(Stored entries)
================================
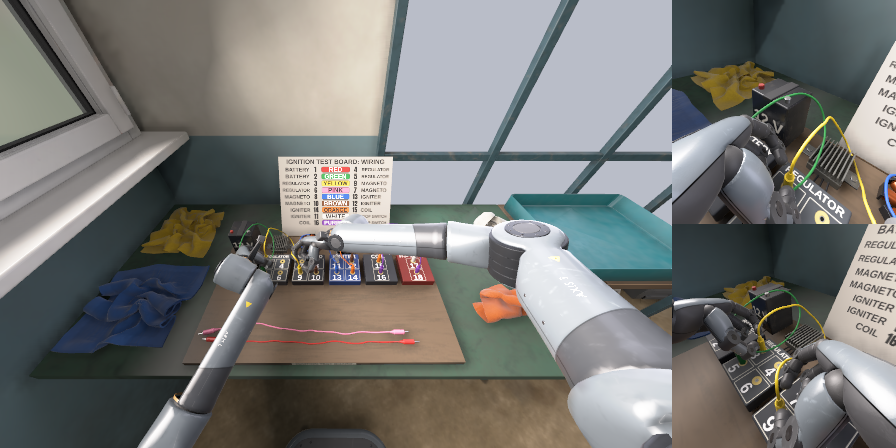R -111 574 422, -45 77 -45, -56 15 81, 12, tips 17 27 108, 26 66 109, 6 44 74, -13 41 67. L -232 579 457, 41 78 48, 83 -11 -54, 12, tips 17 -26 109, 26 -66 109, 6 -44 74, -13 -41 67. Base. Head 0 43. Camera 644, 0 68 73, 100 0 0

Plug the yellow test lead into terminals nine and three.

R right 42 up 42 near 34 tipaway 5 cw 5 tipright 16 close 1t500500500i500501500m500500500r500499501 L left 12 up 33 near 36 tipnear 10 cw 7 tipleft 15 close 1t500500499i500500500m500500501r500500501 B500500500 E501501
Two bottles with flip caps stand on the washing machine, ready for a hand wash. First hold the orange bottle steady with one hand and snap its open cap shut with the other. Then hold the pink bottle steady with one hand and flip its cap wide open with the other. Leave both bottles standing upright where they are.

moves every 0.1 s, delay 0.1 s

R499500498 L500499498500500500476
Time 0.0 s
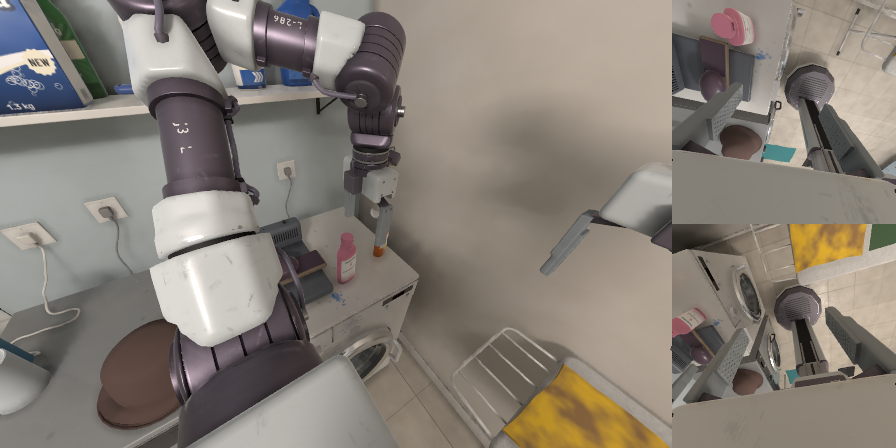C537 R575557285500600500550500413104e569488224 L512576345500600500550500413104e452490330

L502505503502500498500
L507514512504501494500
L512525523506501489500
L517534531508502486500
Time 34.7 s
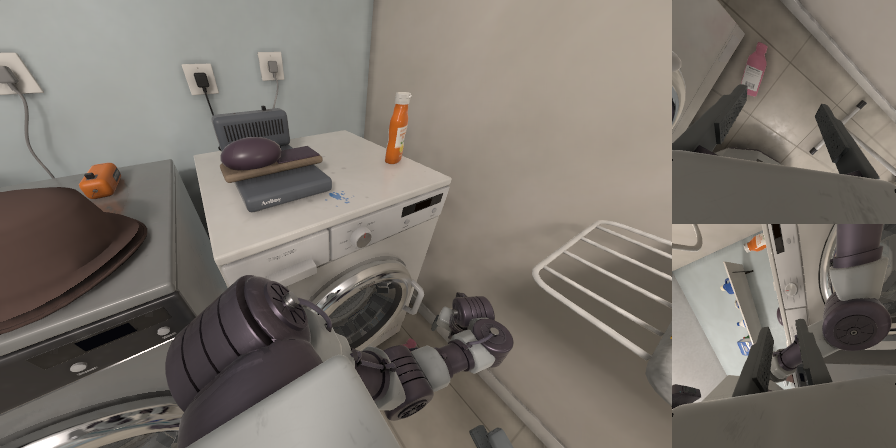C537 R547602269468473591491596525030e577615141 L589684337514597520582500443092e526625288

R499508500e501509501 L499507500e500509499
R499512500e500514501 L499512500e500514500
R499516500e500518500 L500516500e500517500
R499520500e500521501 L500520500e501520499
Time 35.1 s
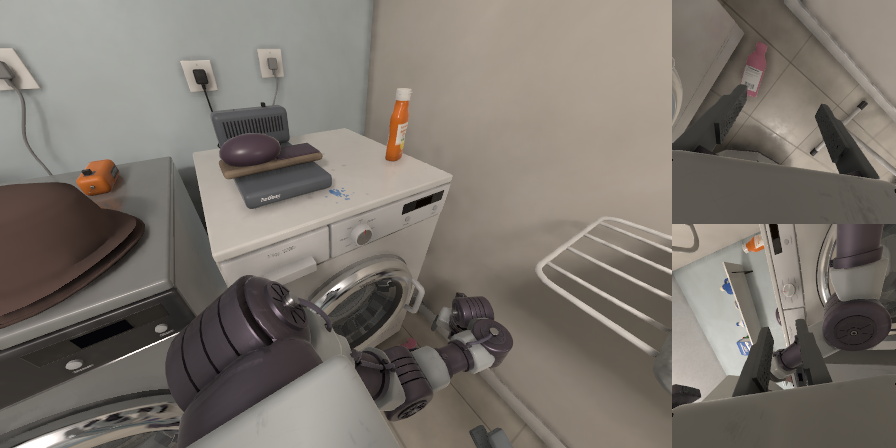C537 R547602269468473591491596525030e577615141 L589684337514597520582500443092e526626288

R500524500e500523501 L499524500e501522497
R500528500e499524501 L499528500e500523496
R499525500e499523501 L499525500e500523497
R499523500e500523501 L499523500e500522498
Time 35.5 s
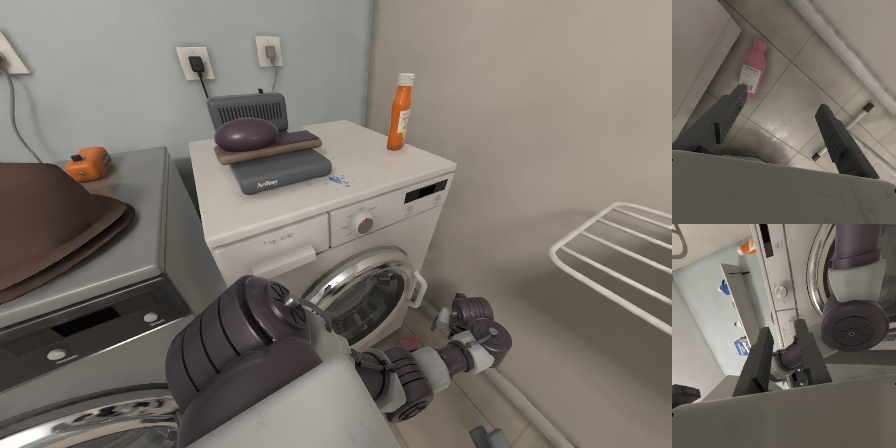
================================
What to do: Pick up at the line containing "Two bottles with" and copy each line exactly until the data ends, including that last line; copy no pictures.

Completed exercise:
Two bottles with flip caps stand on the washing machine, ready for a hand wash. First hold the orange bottle steady with one hand and snap its open cap shut with the other. Then hold the pink bottle steady with one hand and flip its cap wide open with the other. Leave both bottles standing upright where they are.

moves every 0.1 s, delay 0.1 s

R499500498 L500499498500500500476
Time 0.0 s
C537 R575557285500600500550500413104e569488224 L512576345500600500550500413104e452490330

L502505503502500498500
L507514512504501494500
L512525523506501489500
L517534531508502486500
Time 34.7 s
C537 R547602269468473591491596525030e577615141 L589684337514597520582500443092e526625288

R499508500e501509501 L499507500e500509499
R499512500e500514501 L499512500e500514500
R499516500e500518500 L500516500e500517500
R499520500e500521501 L500520500e501520499
Time 35.1 s
C537 R547602269468473591491596525030e577615141 L589684337514597520582500443092e526626288

R500524500e500523501 L499524500e501522497
R500528500e499524501 L499528500e500523496
R499525500e499523501 L499525500e500523497
R499523500e500523501 L499523500e500522498
Time 35.5 s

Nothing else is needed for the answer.